By: William Branigin | Source: Washington Post | September 29, 2009
The Senate Finance Committee voted down a government-run "public option" as part an overhaul of the nation's health-care system Tuesday, rejecting the first of two amendments offered by Democrats.
The panel's chairman, Sen. Max Baucus (D-Mont.), and four other Democrats sided with Republicans in opposing a public-option amendment offered by Sen. John D. Rockefeller IV (D-W.Va.). Baucus said he voted against the politically volatile provision because he feared that a bill including it would not get the 60 votes it would need to pass on the Senate floor. The committee voted 15 to 8 to reject the amendment.
After the vote, the panel began debating a second public-option amendment introduced by Sen.
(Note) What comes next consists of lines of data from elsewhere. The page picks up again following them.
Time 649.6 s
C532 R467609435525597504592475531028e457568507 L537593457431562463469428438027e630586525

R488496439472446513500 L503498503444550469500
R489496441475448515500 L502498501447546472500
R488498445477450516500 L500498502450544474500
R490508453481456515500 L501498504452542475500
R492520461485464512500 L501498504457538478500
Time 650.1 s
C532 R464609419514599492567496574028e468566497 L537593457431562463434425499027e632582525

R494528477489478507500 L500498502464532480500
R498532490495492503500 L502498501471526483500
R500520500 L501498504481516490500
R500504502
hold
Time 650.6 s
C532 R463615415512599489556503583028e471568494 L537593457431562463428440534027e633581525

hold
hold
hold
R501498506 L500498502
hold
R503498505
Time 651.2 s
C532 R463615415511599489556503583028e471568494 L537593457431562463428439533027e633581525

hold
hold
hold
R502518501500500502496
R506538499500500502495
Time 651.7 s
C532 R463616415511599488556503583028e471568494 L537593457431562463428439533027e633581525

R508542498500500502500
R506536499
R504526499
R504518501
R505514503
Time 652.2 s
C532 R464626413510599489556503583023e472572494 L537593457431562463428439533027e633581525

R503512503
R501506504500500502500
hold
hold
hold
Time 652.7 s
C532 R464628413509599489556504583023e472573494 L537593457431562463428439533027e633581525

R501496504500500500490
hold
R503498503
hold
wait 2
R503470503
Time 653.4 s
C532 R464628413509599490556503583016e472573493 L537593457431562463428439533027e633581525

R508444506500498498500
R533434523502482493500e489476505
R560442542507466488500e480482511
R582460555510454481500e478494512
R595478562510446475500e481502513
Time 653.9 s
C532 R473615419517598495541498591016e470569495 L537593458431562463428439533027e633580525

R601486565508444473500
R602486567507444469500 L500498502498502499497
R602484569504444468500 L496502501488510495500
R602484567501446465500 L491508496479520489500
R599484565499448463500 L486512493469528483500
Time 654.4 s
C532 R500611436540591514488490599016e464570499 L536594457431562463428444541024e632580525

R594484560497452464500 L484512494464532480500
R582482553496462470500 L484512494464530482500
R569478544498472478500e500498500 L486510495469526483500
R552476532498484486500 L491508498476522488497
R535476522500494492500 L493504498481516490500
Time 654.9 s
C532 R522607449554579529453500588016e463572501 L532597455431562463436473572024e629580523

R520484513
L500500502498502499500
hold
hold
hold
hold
Charles E. Schumer (D-N.Y.).
"We are going to get at this, and at this, and at this, until we succeed, because we believe in it so strongly," Schumer said in offering his amendment. He disputed Baucus's contention that a health-care reform bill including the public option could never pass the Senate, saying the more Americans hear about its benefits, "the more they like it."
Rockefeller and Schumer said a public option would be the best way to give consumers an affordable choice in health insurance and rein in what they described as voracious, profit-driven private insurance companies.
Republicans charged that both plans would lead to complete government control of the health-care system and ultimately force private insurers out of business. Some Democrats also took issue with aspects of the public option plans, particularly Rockefeller's proposal to tie medical providers' reimbursement rates to Medicare for two years.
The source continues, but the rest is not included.